V-C Reuse in MiniCGRA
MiniCGRA is a coarse-grain reconfigurable array (CGRA) derived from a portion of DenseAccel16, but implemented in an open-source SKY130 technology [skywater130-web]. Figure 10 and Table II illustrate the detailed breakdown of code reused, modified, added, and removed from the common library as well as from custom design-specific (but technology-agnostic) code from the DenseAccel16 codebase. Our breakdown also splits bars to visualize high-effort code designed for reuse, which are carefully written to derive important values from the technology library instead of hard-coding specific numbers. For example, the tile array placement automatically detects the width and height of both compute and memory tiles and lays them out in a grid to abut pins. This coding effort significantly increases reuse to a total of 82% for the final codebase. In summary, a modular approach allowed custom work to be cleanly inserted or replaced in the form of new modular nodes, mitigating the challenges of working on a large physical design codebase.
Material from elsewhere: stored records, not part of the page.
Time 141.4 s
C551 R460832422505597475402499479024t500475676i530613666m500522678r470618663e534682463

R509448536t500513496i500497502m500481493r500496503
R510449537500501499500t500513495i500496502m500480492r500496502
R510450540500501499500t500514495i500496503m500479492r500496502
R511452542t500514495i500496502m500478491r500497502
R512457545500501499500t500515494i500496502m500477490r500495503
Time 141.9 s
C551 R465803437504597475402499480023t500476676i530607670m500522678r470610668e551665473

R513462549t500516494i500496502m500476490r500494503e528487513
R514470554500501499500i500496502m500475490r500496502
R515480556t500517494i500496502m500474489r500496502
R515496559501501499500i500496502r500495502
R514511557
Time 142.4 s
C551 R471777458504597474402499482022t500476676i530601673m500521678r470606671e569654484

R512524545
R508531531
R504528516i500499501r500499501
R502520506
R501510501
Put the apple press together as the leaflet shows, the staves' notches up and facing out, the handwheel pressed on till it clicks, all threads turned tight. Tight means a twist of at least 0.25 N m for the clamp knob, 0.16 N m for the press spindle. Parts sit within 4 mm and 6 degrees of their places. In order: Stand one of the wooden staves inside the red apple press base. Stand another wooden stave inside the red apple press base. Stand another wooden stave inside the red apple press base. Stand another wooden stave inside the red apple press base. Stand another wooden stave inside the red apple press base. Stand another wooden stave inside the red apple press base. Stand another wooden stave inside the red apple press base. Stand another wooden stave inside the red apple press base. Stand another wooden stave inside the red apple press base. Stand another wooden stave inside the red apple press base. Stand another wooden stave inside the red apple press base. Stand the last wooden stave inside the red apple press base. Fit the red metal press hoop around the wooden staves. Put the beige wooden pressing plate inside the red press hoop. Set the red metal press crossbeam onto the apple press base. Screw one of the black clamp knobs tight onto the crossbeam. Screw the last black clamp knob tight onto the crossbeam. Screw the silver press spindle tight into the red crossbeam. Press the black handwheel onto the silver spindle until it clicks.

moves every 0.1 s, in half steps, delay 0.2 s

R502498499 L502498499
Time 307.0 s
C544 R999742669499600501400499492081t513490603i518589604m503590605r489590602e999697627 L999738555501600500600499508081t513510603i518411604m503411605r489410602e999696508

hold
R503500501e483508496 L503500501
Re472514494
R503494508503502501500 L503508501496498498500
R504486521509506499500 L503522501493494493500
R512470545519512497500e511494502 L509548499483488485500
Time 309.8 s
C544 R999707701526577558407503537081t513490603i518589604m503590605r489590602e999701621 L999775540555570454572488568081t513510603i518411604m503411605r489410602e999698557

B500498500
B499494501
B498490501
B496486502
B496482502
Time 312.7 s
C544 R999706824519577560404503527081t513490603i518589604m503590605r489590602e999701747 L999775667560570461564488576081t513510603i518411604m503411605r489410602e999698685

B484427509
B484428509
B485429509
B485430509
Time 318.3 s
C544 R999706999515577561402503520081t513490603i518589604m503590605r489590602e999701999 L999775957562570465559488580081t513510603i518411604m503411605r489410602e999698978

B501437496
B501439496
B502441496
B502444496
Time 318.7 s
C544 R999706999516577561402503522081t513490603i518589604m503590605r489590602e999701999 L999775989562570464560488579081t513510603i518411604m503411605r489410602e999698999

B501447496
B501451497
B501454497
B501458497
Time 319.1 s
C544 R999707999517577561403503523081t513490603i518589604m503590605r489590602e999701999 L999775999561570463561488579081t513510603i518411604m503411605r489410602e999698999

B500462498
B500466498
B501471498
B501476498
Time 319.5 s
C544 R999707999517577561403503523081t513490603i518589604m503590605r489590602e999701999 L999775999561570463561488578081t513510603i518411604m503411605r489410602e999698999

While physical designers would like modular and reusable flows, today’s tools, design approaches, and deadlines lead to flows being tuned aggressively and destroying reusable code. This paper presents a system vision and framework that can help physical design flows maximize the potential for significantly reducing design effort. Our modular flow generator approach provides the abstractions for composing coarse-grain and fine-grain code fragments and provides mechanisms for embedding checks and extending Tcl (i.e., a framework for gradual typing) to ensure that these properties hold. We developed a concrete implementation of our modular flow generator approach and fabricated silicon prototypes in multiple technologies to demonstrate the potential for significantly reducing design effort in future flows.